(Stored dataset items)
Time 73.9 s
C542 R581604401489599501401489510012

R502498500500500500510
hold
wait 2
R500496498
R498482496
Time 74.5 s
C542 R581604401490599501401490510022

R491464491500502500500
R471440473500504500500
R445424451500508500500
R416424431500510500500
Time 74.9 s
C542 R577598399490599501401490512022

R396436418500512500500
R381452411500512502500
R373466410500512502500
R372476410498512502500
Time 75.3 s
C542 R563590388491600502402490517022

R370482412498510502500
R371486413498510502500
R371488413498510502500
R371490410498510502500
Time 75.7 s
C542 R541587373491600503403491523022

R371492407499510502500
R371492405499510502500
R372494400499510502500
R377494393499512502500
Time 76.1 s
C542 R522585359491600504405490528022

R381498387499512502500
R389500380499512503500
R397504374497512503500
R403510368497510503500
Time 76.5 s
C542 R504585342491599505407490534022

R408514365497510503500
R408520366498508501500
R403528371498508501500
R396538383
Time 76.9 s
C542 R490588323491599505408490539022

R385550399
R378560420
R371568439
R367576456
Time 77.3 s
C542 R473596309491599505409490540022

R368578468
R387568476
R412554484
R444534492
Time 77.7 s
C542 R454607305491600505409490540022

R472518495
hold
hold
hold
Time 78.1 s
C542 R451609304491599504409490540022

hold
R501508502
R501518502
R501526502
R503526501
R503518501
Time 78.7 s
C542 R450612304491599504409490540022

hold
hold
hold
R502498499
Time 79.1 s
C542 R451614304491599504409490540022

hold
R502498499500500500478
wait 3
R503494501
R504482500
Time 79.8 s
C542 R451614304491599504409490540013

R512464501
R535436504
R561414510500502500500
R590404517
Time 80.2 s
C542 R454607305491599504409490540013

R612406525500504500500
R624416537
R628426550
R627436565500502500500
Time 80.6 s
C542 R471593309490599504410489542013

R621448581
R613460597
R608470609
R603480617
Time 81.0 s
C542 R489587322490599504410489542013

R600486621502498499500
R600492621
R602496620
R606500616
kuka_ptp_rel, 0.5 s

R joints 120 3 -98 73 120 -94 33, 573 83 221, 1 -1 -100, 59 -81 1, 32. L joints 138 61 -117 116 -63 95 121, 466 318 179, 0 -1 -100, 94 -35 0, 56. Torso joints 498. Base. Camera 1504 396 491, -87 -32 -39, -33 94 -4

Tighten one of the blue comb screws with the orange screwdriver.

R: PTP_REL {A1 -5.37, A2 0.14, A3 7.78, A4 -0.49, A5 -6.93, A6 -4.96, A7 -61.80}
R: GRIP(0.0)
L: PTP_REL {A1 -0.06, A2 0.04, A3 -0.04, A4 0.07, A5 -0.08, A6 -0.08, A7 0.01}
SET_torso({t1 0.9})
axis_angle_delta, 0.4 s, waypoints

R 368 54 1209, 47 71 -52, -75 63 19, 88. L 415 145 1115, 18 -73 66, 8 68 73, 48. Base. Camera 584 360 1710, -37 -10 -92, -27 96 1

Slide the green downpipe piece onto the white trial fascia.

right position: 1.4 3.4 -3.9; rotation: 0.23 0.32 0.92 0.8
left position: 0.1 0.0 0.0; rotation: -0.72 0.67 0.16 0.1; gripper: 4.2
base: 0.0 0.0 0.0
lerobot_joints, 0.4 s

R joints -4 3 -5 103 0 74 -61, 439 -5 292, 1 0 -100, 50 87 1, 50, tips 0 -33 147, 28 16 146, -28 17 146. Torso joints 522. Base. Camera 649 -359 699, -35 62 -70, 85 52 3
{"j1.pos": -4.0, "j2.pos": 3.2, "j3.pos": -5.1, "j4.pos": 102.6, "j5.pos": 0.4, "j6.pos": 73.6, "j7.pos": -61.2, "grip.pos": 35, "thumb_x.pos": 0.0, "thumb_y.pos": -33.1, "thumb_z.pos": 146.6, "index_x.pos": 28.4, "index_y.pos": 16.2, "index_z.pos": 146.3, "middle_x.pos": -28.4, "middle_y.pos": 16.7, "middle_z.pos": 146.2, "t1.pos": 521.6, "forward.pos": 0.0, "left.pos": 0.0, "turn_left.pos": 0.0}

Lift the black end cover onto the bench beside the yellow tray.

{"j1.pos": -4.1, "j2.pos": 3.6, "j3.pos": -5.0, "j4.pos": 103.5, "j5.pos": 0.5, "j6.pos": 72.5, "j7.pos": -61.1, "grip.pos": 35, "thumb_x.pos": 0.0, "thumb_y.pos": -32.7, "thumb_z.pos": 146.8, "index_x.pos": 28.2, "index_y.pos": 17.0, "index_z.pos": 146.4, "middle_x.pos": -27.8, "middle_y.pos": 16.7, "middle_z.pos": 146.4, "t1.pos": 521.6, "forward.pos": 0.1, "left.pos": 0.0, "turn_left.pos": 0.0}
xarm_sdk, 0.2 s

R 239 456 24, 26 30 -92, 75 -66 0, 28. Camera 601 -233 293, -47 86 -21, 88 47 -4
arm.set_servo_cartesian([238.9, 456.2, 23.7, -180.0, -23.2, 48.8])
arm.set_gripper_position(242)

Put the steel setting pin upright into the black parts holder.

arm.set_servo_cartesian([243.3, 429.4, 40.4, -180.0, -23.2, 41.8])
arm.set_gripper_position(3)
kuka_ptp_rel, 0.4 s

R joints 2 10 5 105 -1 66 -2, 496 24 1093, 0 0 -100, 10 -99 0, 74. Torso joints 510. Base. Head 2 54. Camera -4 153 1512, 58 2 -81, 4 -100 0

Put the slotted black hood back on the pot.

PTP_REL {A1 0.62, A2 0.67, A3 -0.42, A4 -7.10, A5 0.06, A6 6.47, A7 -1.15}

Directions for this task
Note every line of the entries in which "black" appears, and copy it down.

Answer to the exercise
Lift the black end cover onto the bench beside the yellow tray.
Put the steel setting pin upright into the black parts holder.
Put the slotted black hood back on the pot.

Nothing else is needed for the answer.